入浴介助や掃除などの生活援助を行う訪問介護(ヘルパー)、自宅でリハビリを行う訪問リハビリ、看護師が健康管理を行う訪問看護など、多様なサービスがあります。
家族の役割は、すべてを自分たちでやることではなく、本人の状態をよく観察し、変化があればケアマネジャーや医師に報告する「司令塔」としての役割です。
また、本人が「自分でできること」は手を出さずに見守り、「できないこと」だけをさりげなくサポートする姿勢が、本人の自立心を育みます。
介護負担を抱え込みすぎず、ショートステイなどを利用して休息を取ることも、長く介護を続けるためには重要です。
Q&A
骨折前と同じように歩けるようになりますか?
元の歩行能力に戻れるかどうかは、年齢、元々の体力、認知機能、リハビリへの意欲など多くの要因に左右されます。
以前と同じようにスタスタ歩けるようになる方もいれば、杖や歩行器が必要になる方もいます。
大切なのは、「以前と全く同じ」を目指すのではなく、現在の身体機能で安全に移動できる手段を獲得し、生活範囲を維持することです。
入院期間はどのくらいが目安ですか?
病院の機能や地域によって異なりますが、急性期病院での手術と初期リハビリで2〜3週間、その後の回復期リハビリ病院で1〜2ヶ月程度、合計で2〜3ヶ月程度の入院となるケースが一般的です。
ただし、自宅の環境が整っていたり、家族のサポートが手厚かったりする場合は、より早期に退院して通所リハビリなどに切り替えることもあります。
手術をしないとどうなりますか?
手術をしない場合、骨がつくまで長期間のベッド上安静が必要となります。その結果、筋力が著しく低下し、関節が固まり、そのまま寝たきり状態になる可能性が非常に高くなります。

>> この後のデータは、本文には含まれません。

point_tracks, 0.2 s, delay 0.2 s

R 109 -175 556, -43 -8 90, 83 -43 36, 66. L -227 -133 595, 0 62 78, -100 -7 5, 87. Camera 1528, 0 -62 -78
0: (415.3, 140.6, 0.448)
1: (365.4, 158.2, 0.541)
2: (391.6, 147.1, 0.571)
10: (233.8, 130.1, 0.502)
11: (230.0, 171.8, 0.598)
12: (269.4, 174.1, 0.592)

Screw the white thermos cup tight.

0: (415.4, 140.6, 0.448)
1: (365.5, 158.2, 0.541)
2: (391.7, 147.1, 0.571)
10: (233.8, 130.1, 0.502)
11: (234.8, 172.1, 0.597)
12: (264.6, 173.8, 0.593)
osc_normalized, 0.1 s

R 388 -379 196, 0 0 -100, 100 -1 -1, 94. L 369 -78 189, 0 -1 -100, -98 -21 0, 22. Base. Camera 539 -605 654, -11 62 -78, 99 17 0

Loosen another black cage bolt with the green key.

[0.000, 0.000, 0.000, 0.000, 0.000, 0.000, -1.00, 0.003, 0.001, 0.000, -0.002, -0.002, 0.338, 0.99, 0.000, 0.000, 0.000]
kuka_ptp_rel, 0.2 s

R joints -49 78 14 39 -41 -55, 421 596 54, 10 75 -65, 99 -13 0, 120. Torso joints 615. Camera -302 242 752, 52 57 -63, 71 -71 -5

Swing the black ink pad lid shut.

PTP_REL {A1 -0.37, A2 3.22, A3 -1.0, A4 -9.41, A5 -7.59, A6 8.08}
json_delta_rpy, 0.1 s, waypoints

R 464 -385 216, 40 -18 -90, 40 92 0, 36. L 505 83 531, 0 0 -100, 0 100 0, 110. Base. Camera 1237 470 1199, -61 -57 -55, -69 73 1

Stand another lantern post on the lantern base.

また、肺炎や床ずれなどの合併症を起こしやすく、生命予後にも影響します。特別な事情がない限り、早期離床を目指して手術を行うことが推奨されています。
年齢が高くても手術は可能ですか?
90代や100歳を超える方であっても、手術を行うことは珍しくありません。年齢そのものよりも、心臓や肺などの臓器の機能が保たれているかどうかが判断基準となります。
むしろ高齢であるほど、臥床期間を短くして寝たきりを防ぐために、手術による早期離床の重要性が高まると考えられています。医師はリスクとベネフィットを慎重に評価して判断します。